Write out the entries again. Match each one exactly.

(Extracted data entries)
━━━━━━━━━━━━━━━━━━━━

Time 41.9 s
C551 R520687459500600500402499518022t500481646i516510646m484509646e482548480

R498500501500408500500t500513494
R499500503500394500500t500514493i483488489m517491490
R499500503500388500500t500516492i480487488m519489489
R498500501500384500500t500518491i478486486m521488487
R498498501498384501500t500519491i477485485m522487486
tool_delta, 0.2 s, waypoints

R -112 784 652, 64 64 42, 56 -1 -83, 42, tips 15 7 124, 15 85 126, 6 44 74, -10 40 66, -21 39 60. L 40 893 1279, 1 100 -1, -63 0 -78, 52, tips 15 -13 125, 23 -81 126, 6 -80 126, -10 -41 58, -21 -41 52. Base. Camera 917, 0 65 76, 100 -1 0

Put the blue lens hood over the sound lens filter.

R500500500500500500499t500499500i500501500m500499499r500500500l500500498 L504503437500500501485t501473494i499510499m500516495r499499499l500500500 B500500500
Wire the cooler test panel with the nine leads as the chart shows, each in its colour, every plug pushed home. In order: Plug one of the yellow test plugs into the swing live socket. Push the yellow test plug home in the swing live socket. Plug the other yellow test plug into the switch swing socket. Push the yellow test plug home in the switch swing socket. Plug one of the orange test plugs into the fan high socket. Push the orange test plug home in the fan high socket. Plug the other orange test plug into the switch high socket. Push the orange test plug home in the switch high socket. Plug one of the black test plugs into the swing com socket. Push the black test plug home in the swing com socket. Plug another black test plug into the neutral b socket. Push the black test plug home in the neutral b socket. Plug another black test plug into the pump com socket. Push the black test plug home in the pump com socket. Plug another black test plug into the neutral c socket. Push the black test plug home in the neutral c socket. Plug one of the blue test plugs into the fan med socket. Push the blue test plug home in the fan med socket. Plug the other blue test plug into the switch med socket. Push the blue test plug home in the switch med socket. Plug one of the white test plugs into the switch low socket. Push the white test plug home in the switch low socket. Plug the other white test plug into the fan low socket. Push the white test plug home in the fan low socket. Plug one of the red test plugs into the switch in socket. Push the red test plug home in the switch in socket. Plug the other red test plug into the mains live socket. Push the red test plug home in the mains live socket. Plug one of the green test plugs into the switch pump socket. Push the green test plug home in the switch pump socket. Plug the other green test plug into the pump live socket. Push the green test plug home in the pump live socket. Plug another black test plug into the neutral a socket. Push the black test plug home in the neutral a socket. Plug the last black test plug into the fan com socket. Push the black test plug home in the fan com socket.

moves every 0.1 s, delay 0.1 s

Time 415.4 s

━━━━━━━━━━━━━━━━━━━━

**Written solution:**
Time 41.9 s
C551 R520687459500600500402499518022t500481646i516510646m484509646e482548480

R498500501500408500500t500513494
R499500503500394500500t500514493i483488489m517491490
R499500503500388500500t500516492i480487488m519489489
R498500501500384500500t500518491i478486486m521488487
R498498501498384501500t500519491i477485485m522487486
tool_delta, 0.2 s, waypoints

R -112 784 652, 64 64 42, 56 -1 -83, 42, tips 15 7 124, 15 85 126, 6 44 74, -10 40 66, -21 39 60. L 40 893 1279, 1 100 -1, -63 0 -78, 52, tips 15 -13 125, 23 -81 126, 6 -80 126, -10 -41 58, -21 -41 52. Base. Camera 917, 0 65 76, 100 -1 0

Put the blue lens hood over the sound lens filter.

R500500500500500500499t500499500i500501500m500499499r500500500l500500498 L504503437500500501485t501473494i499510499m500516495r499499499l500500500 B500500500
Wire the cooler test panel with the nine leads as the chart shows, each in its colour, every plug pushed home. In order: Plug one of the yellow test plugs into the swing live socket. Push the yellow test plug home in the swing live socket. Plug the other yellow test plug into the switch swing socket. Push the yellow test plug home in the switch swing socket. Plug one of the orange test plugs into the fan high socket. Push the orange test plug home in the fan high socket. Plug the other orange test plug into the switch high socket. Push the orange test plug home in the switch high socket. Plug one of the black test plugs into the swing com socket. Push the black test plug home in the swing com socket. Plug another black test plug into the neutral b socket. Push the black test plug home in the neutral b socket. Plug another black test plug into the pump com socket. Push the black test plug home in the pump com socket. Plug another black test plug into the neutral c socket. Push the black test plug home in the neutral c socket. Plug one of the blue test plugs into the fan med socket. Push the blue test plug home in the fan med socket. Plug the other blue test plug into the switch med socket. Push the blue test plug home in the switch med socket. Plug one of the white test plugs into the switch low socket. Push the white test plug home in the switch low socket. Plug the other white test plug into the fan low socket. Push the white test plug home in the fan low socket. Plug one of the red test plugs into the switch in socket. Push the red test plug home in the switch in socket. Plug the other red test plug into the mains live socket. Push the red test plug home in the mains live socket. Plug one of the green test plugs into the switch pump socket. Push the green test plug home in the switch pump socket. Plug the other green test plug into the pump live socket. Push the green test plug home in the pump live socket. Plug another black test plug into the neutral a socket. Push the black test plug home in the neutral a socket. Plug the last black test plug into the fan com socket. Push the black test plug home in the fan com socket.

moves every 0.1 s, delay 0.1 s

Time 415.4 s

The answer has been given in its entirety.